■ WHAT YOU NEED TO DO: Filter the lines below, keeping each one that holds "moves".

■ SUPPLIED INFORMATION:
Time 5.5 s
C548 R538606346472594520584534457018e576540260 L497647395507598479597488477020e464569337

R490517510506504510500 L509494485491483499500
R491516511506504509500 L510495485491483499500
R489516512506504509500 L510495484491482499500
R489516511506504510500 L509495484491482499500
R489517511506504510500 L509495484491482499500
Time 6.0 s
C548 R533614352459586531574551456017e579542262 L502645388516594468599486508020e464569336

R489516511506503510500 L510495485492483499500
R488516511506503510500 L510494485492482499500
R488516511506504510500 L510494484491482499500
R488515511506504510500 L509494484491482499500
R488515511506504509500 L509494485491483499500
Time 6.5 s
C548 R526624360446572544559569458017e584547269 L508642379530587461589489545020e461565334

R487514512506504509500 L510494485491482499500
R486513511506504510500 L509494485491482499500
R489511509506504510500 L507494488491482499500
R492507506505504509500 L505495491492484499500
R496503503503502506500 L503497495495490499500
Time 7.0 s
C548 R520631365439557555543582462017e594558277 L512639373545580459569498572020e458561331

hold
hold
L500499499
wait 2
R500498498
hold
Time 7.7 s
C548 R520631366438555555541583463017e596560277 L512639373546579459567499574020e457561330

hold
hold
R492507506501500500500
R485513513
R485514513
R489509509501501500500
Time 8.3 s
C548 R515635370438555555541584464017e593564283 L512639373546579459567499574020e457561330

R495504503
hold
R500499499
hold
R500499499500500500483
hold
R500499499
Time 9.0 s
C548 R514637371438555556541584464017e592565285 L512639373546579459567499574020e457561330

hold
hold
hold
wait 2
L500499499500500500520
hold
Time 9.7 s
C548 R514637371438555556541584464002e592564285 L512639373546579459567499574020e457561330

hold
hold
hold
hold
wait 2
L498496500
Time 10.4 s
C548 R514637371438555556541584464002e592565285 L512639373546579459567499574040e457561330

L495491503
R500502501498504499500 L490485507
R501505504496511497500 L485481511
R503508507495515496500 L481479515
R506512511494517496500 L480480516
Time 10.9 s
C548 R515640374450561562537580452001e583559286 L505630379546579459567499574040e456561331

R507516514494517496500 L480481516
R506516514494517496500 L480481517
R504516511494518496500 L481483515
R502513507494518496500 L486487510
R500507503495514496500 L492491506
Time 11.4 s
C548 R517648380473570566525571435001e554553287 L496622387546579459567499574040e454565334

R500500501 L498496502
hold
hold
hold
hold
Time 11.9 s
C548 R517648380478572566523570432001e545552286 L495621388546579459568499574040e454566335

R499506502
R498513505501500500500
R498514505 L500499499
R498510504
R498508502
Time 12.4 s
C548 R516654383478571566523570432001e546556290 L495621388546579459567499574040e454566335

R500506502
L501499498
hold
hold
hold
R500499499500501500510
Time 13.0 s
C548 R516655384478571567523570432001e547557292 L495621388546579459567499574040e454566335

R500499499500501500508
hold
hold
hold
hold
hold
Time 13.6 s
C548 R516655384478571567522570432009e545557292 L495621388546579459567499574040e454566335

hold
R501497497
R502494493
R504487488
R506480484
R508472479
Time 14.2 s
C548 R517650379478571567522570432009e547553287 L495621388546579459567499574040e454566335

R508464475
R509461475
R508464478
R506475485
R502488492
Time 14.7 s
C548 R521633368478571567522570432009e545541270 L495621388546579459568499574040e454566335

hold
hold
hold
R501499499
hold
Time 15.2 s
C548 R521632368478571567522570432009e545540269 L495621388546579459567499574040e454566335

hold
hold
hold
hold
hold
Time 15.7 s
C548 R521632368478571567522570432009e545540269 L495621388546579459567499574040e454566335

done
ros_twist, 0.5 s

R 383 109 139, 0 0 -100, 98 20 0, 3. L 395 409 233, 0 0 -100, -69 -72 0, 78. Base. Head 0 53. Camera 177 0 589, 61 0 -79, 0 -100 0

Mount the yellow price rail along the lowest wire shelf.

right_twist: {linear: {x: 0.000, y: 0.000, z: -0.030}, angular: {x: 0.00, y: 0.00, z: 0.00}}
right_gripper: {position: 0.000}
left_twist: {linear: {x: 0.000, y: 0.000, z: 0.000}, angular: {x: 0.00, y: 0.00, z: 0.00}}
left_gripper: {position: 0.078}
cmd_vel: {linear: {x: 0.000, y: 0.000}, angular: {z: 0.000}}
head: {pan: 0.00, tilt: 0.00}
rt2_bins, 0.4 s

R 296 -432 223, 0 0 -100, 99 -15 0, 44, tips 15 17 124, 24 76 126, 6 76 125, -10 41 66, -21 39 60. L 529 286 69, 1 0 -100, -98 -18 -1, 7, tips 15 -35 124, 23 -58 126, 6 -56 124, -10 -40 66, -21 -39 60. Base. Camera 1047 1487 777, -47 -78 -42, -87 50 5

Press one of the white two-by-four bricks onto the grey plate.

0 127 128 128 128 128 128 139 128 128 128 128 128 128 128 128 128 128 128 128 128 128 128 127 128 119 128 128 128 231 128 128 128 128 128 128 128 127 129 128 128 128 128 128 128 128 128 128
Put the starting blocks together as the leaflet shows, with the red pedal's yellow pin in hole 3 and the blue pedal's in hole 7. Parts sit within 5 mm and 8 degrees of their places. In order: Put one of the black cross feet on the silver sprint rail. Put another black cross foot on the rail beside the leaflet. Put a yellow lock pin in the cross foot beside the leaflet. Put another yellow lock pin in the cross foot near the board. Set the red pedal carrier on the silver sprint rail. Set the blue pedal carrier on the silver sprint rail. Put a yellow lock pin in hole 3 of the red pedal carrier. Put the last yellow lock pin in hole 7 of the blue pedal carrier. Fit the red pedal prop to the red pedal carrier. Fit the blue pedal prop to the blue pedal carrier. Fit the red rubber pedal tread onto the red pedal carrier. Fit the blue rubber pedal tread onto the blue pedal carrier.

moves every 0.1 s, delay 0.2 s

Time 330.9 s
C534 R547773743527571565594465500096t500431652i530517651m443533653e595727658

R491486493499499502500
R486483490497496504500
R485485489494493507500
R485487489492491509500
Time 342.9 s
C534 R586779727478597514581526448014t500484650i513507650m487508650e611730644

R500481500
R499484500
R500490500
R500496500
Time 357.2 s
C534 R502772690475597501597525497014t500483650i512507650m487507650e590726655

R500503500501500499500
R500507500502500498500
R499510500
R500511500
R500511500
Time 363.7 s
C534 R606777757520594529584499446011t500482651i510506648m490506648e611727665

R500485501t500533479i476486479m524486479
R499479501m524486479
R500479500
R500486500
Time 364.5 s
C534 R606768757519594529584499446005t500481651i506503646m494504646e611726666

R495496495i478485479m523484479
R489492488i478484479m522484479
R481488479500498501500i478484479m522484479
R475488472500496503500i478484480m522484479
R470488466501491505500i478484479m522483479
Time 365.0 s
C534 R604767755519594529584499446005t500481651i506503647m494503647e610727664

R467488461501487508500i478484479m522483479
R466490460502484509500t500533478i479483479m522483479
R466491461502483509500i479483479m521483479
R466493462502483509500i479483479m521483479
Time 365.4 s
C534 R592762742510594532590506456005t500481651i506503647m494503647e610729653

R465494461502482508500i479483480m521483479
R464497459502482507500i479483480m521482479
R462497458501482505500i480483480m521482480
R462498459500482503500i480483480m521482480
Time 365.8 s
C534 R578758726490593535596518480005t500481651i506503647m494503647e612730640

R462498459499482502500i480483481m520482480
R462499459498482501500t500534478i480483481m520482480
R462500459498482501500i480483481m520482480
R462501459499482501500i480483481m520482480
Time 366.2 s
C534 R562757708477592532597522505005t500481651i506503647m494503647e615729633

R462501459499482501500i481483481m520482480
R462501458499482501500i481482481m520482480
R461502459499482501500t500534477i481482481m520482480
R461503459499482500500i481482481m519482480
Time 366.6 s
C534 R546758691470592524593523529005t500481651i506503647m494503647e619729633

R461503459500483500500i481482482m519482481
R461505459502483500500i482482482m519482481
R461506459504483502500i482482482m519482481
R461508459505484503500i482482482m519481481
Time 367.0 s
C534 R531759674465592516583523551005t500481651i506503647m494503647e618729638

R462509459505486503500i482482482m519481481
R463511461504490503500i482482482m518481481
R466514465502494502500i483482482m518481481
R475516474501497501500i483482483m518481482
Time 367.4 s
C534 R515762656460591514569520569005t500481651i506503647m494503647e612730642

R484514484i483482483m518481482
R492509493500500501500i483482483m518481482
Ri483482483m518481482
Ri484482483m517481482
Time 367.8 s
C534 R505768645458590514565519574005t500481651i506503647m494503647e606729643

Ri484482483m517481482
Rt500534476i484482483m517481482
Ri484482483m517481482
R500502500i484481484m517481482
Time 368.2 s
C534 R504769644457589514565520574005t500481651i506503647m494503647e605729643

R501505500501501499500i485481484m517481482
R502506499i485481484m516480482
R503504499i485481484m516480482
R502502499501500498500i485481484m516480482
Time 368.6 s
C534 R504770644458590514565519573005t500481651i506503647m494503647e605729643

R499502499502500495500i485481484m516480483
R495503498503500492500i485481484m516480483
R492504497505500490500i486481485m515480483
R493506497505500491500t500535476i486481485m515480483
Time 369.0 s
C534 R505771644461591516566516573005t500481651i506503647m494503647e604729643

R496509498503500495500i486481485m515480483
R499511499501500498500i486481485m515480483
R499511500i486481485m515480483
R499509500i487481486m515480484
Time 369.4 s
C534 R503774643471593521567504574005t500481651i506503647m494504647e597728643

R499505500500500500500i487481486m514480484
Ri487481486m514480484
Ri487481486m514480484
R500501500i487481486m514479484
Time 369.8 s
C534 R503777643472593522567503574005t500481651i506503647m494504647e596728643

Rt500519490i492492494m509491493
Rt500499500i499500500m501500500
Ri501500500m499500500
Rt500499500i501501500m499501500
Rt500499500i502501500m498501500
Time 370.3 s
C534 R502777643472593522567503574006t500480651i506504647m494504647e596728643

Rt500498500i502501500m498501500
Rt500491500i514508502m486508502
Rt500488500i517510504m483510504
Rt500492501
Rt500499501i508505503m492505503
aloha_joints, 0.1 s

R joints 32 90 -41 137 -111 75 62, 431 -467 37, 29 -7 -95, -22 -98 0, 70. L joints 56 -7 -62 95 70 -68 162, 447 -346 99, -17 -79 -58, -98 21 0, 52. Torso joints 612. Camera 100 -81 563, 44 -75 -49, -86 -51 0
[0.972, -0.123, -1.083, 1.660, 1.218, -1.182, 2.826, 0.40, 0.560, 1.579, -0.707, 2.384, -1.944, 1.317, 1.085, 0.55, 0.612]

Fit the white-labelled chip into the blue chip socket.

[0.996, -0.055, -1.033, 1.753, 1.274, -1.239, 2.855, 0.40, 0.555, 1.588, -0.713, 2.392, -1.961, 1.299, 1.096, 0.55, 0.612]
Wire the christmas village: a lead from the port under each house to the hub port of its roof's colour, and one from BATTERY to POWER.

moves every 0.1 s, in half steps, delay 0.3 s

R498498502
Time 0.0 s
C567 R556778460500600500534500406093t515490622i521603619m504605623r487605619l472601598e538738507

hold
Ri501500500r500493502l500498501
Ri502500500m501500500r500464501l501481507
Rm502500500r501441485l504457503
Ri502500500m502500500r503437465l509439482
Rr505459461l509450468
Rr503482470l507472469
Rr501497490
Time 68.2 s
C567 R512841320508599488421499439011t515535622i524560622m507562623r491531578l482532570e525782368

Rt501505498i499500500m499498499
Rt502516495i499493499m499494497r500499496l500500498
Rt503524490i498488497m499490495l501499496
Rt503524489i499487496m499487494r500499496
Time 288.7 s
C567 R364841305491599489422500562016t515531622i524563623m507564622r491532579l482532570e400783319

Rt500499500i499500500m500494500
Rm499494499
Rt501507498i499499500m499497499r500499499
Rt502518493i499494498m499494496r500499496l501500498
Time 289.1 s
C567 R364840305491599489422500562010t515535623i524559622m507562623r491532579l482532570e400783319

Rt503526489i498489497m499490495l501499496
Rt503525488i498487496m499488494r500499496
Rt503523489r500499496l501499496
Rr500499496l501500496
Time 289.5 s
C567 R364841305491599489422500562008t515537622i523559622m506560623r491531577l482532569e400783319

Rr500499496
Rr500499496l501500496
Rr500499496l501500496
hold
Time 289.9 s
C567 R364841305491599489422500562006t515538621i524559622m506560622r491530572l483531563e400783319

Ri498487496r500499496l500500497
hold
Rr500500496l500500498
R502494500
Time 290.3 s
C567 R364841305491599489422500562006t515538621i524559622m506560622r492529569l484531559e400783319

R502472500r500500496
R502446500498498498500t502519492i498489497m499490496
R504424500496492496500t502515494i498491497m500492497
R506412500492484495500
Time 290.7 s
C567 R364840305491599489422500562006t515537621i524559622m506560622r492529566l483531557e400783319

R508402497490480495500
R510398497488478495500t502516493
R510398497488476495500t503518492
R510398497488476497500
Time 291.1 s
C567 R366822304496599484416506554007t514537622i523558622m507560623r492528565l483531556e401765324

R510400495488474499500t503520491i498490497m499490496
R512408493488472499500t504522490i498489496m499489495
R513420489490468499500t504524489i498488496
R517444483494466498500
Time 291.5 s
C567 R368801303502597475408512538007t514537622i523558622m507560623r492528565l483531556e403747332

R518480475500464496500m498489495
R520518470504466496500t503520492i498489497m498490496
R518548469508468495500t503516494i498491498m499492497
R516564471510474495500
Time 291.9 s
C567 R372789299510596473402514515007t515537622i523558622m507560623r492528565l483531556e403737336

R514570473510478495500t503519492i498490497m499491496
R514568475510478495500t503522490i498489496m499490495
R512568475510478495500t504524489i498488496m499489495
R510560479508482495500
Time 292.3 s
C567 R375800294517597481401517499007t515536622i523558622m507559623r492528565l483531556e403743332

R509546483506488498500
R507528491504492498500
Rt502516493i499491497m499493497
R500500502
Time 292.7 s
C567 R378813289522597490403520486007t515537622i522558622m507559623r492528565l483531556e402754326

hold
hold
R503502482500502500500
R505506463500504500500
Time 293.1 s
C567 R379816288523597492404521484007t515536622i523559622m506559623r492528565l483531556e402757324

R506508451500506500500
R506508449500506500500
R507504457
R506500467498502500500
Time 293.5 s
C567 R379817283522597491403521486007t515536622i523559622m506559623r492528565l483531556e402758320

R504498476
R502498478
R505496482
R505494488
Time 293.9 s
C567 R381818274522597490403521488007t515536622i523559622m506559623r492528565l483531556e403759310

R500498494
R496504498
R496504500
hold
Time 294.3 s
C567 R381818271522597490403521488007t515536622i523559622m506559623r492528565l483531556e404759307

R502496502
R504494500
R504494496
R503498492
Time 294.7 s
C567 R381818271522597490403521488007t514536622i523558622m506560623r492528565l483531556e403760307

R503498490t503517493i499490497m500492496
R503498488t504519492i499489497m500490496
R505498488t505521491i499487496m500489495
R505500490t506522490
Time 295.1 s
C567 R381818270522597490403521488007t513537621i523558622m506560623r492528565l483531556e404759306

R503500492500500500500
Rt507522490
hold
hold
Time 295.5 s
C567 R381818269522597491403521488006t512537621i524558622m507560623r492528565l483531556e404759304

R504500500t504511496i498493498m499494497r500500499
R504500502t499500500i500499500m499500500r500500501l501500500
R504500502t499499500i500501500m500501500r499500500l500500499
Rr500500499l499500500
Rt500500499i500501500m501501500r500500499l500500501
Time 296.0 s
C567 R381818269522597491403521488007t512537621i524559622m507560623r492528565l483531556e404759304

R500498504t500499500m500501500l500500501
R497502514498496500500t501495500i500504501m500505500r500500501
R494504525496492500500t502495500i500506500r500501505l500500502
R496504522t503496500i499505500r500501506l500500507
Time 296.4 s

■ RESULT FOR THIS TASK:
moves every 0.1 s, delay 0.2 s
moves every 0.1 s, in half steps, delay 0.3 s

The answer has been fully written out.